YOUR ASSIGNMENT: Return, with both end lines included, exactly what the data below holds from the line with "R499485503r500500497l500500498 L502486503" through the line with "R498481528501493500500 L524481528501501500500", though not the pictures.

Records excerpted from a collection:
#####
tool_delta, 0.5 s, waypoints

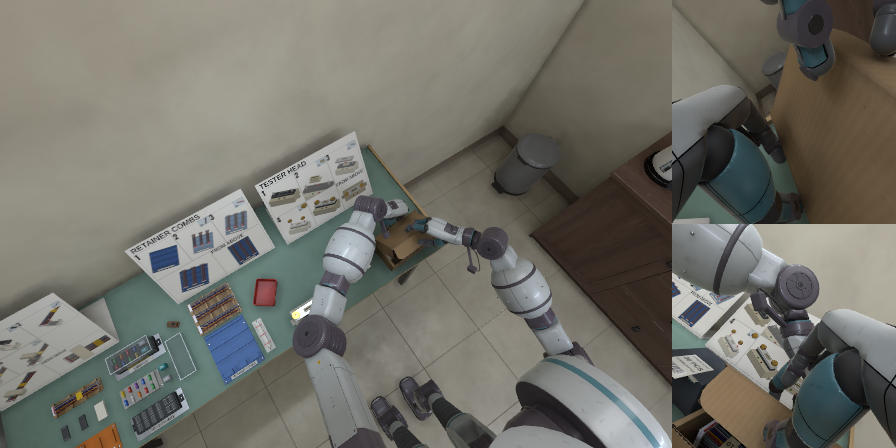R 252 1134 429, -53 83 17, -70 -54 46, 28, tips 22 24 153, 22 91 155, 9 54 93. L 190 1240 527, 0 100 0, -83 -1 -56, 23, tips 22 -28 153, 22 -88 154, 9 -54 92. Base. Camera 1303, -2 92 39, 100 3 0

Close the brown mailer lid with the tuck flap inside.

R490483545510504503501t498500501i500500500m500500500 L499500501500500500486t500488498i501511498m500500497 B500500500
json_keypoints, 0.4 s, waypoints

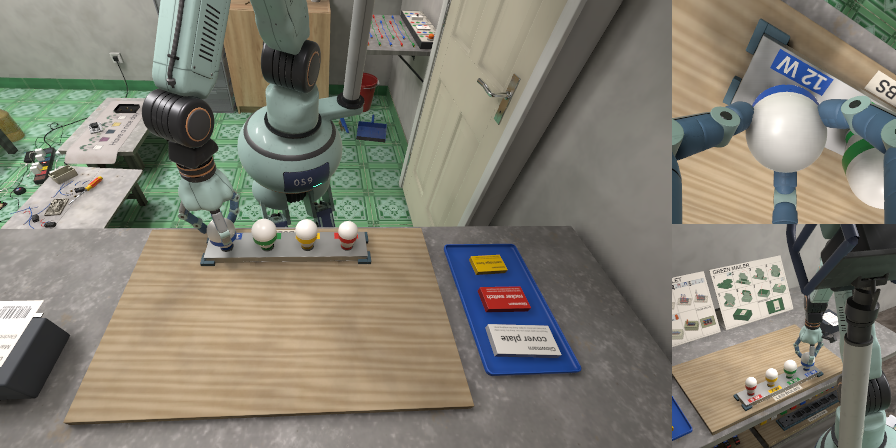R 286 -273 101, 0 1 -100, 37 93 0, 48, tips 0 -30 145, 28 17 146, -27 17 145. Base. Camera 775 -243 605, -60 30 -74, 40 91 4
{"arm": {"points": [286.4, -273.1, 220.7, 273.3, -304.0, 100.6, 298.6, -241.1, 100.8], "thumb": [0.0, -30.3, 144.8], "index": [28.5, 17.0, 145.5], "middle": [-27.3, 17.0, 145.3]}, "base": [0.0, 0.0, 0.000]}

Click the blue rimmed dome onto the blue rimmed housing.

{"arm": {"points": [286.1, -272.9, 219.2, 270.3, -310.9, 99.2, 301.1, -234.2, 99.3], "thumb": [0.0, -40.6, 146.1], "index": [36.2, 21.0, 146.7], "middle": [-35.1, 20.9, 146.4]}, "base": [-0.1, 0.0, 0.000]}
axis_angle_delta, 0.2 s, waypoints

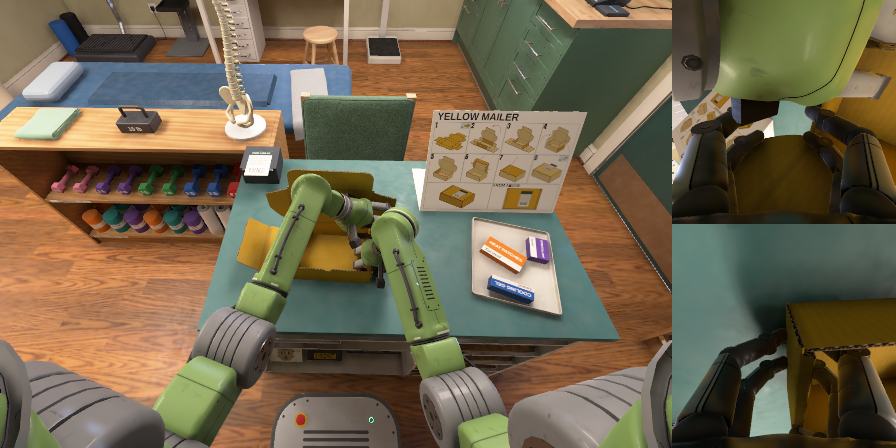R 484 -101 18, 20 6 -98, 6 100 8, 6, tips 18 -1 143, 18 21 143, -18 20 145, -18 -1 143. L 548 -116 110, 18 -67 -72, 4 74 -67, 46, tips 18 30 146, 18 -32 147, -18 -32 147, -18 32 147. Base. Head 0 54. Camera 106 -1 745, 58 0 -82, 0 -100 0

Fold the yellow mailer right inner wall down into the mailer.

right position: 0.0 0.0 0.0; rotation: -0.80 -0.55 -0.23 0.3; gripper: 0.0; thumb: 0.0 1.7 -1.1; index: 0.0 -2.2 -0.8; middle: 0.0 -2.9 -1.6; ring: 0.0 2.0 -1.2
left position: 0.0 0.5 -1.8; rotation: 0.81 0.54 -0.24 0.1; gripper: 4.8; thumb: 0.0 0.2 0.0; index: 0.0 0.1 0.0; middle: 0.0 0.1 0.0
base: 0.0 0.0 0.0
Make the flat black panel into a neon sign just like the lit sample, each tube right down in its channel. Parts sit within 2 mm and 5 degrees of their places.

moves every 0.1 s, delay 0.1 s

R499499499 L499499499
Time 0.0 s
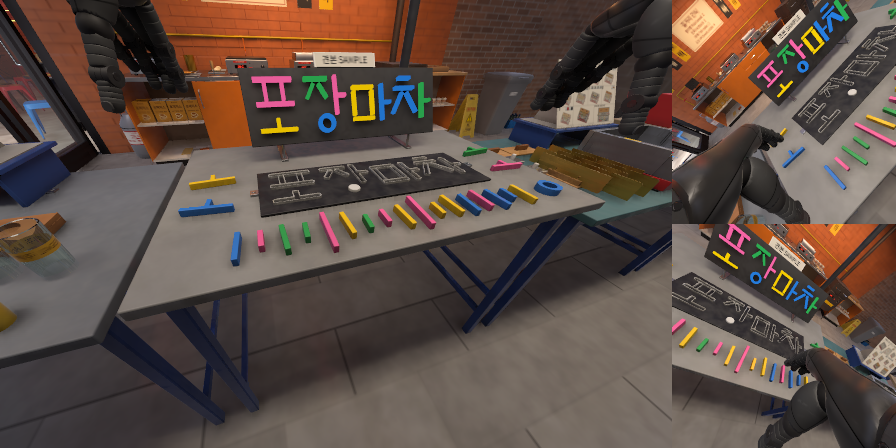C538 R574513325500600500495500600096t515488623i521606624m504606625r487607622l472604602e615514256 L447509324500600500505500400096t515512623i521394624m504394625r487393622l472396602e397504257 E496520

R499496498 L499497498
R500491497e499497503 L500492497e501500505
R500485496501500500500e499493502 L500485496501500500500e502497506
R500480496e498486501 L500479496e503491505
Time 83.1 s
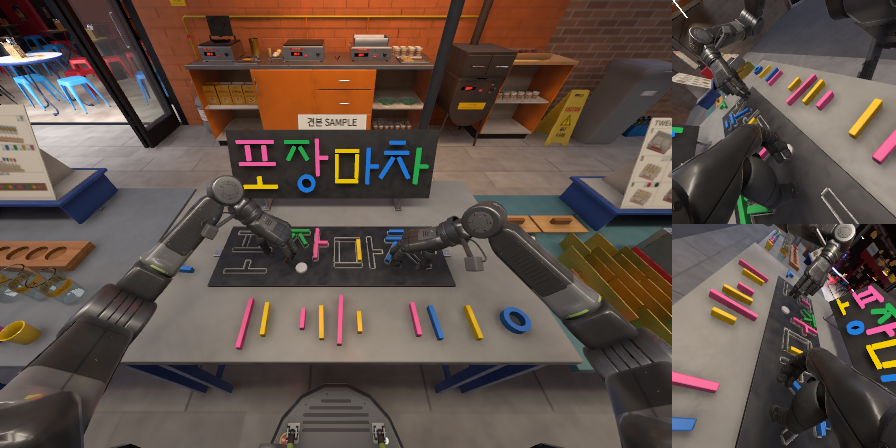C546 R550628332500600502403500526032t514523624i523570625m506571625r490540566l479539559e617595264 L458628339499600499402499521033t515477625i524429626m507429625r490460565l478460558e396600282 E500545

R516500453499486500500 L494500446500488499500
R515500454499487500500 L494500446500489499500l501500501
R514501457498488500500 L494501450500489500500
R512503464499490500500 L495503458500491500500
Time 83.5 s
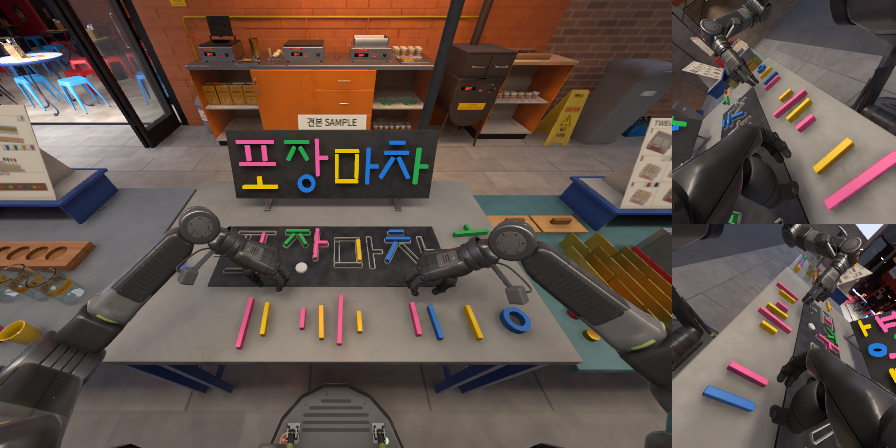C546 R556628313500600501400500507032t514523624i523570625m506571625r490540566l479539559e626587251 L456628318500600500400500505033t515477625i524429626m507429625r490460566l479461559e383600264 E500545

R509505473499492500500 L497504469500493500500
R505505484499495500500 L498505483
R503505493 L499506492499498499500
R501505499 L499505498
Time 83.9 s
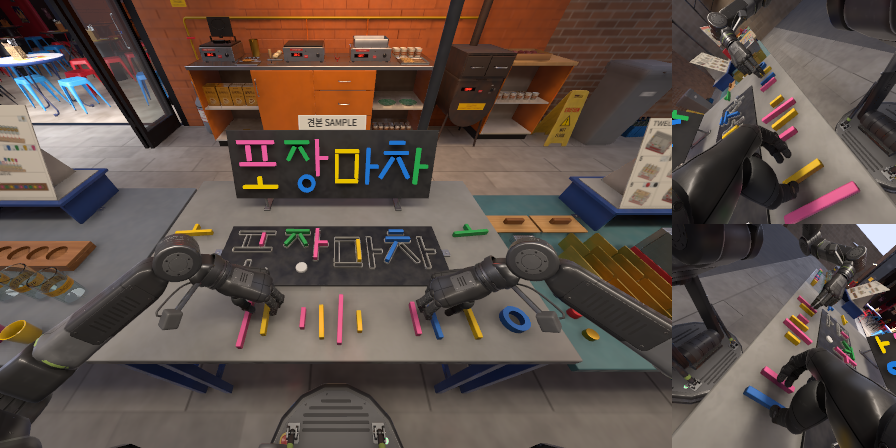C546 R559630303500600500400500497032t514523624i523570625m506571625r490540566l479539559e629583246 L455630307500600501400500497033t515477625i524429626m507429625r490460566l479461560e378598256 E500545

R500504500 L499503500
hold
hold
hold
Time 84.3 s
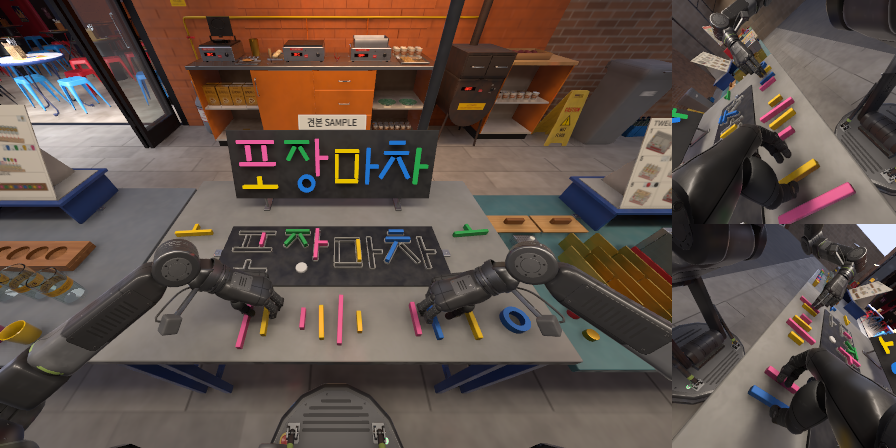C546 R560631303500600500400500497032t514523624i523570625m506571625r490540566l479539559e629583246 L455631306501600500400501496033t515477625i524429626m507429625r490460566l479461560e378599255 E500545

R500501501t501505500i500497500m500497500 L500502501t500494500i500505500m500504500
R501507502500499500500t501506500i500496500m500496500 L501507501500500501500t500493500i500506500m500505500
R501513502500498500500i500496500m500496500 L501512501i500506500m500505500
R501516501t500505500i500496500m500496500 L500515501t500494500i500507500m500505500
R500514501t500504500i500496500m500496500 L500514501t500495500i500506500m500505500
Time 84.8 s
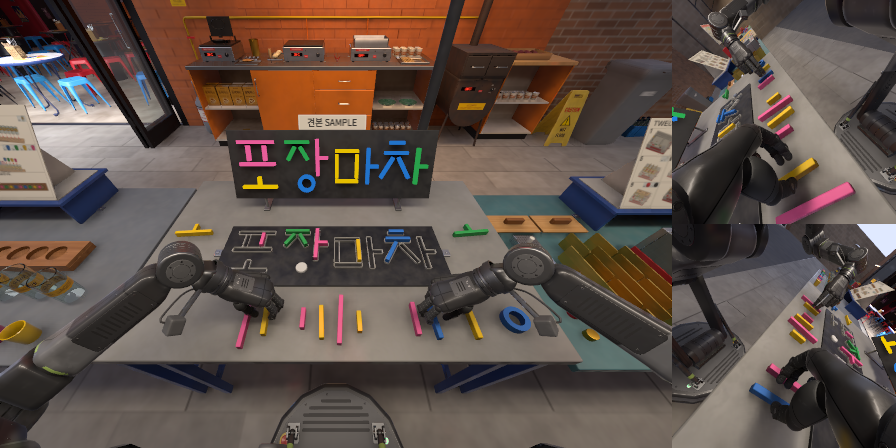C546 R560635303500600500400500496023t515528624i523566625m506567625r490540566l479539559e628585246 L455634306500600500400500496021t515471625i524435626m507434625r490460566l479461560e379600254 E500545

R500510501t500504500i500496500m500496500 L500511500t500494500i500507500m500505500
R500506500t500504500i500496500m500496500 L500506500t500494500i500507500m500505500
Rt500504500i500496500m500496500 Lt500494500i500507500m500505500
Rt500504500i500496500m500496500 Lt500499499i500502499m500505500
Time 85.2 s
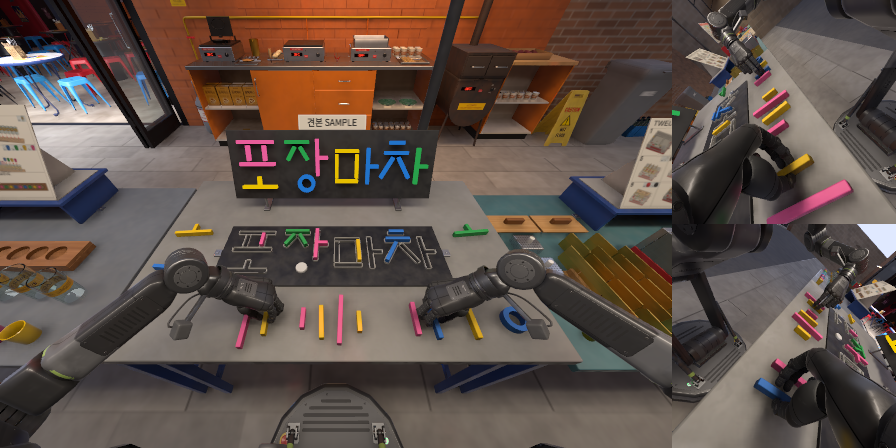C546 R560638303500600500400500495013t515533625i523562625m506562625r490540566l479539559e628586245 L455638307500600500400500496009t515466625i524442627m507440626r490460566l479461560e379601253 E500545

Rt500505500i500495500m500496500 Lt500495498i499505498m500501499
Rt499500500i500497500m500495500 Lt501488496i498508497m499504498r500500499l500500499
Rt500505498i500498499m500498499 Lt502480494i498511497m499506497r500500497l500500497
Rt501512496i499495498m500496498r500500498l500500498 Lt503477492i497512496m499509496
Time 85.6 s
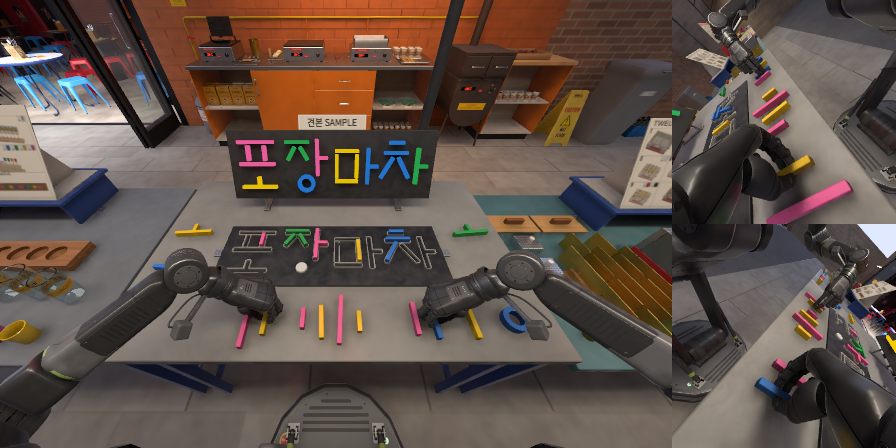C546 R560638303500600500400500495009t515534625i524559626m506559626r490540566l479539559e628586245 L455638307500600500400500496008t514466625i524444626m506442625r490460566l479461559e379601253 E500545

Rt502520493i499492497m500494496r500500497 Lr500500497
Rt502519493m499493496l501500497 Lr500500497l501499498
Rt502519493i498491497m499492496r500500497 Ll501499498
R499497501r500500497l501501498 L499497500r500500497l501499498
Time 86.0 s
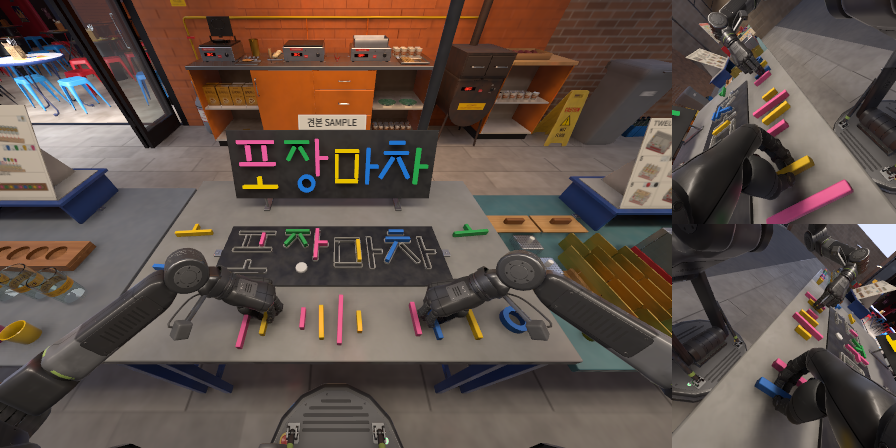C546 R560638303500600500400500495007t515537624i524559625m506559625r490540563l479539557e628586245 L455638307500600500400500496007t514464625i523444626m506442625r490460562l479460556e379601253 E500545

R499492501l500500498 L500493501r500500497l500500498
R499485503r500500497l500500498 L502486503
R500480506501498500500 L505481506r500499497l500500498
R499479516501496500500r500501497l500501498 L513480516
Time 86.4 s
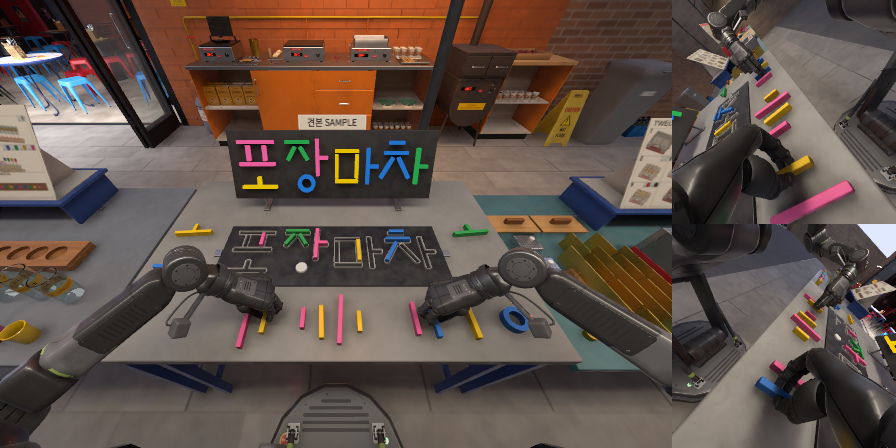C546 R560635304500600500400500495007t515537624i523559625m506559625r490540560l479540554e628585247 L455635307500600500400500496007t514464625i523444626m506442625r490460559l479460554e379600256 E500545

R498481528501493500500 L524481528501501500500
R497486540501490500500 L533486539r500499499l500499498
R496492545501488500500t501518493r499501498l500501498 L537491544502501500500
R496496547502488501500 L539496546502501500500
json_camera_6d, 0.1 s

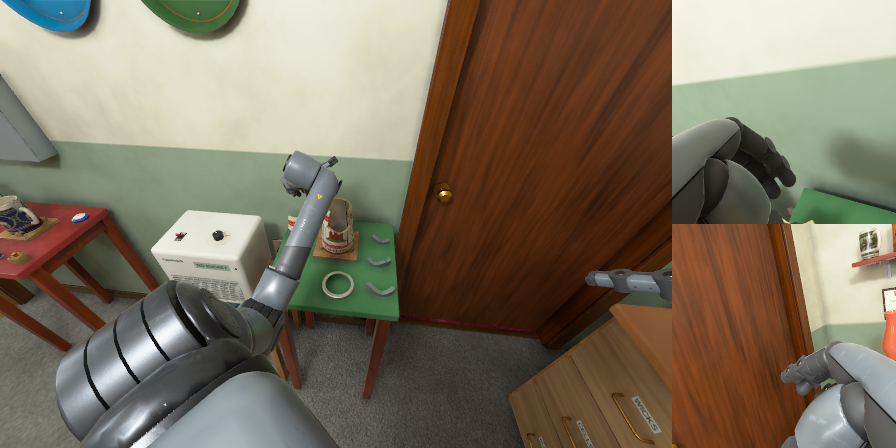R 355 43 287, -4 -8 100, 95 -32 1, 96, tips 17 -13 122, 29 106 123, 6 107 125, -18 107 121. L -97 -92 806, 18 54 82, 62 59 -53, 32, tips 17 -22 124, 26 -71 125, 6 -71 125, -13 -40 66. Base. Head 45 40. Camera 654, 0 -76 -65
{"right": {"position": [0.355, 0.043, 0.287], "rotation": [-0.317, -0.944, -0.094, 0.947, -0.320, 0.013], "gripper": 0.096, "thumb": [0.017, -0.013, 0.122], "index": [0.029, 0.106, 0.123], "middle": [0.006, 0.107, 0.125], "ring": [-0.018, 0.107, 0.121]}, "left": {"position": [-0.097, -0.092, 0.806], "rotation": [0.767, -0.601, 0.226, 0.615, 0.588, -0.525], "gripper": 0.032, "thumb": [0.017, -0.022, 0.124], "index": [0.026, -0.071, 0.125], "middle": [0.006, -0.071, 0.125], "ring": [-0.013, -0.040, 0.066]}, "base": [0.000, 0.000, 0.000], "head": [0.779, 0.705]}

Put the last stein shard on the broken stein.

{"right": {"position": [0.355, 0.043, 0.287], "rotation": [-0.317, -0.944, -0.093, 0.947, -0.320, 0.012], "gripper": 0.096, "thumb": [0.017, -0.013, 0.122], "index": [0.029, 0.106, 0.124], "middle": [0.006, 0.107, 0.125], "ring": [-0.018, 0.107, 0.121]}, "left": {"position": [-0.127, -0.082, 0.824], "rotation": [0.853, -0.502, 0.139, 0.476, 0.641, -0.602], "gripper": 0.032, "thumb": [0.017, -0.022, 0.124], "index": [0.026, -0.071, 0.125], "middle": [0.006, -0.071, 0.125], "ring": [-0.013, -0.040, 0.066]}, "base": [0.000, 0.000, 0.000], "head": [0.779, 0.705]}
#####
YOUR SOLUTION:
R499485503r500500497l500500498 L502486503
R500480506501498500500 L505481506r500499497l500500498
R499479516501496500500r500501497l500501498 L513480516
Time 86.4 s
C546 R560635304500600500400500495007t515537624i523559625m506559625r490540560l479540554e628585247 L455635307500600500400500496007t514464625i523444626m506442625r490460559l479460554e379600256 E500545

R498481528501493500500 L524481528501501500500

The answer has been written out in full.